Surgery Helps Reduce Epileptic Seizures When Drugs Fail

Result should be interpreted with caution due to small number of enrollees

TUESDAY, March 6 (HealthDay News) -- Temporal resection surgery reduces the probability of seizures in patients with treatment-resistant epilepsy, compared with continued antiepileptic drug (AED) treatment, according to a study published in the March 7 issue of the Journal of the American Medical Association.

Jerome Engel Jr., M.D., Ph.D., from the University of California in Los Angeles, and colleagues analyzed data from 38 participants with mesial temporal lobe epilepsy (MTLE) and disabling seizures for no more than two consecutive years, following failure of trials of two brand-name AEDs. Anteromesial temporal resection (AMTR) eligibility was based on a standardized presurgical evaluation protocol. Participants were randomized to continued AED treatment (23 patients) or AMTR (15 patients), and were observed for two years. Due to slow accrual of patients, the trial was halted prematurely. Health-related quality of life was measured by the Quality of Life in Epilepsy 89 (QOLIE-89) overall T-score.

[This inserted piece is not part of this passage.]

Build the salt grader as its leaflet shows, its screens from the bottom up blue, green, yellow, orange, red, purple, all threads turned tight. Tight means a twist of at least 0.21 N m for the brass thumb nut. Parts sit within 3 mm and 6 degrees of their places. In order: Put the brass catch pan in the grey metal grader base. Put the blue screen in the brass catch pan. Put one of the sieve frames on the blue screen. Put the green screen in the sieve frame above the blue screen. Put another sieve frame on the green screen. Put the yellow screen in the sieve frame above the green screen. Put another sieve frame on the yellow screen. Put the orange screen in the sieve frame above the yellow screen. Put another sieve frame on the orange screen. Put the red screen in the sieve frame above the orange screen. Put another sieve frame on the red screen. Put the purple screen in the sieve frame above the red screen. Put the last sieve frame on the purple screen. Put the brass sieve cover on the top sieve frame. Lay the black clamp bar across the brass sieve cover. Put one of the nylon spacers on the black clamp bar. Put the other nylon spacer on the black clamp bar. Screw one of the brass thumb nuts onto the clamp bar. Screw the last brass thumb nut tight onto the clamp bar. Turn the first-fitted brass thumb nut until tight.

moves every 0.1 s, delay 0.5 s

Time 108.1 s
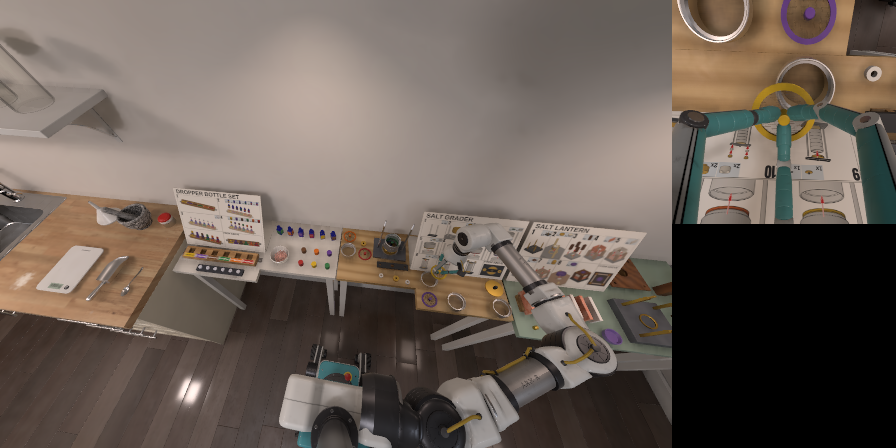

The researchers found that, during two years of follow up, none of the participants in the medical group and 11 in the surgical group were seizure free The mean improvement in QOLIE-89 overall T-score was higher in the surgical group than in the medical group, but the difference was not statistically significant (P = 0.08).

"Among patients with newly intractable disabling MTLE, resective surgery plus AED treatment resulted in a lower probability of seizures during year two of follow-up than continued AED treatment alone," the authors write. "Given the premature termination of the trial, the results should be interpreted with appropriate caution."

Several authors disclosed financial ties to pharmaceutical and medical device companies.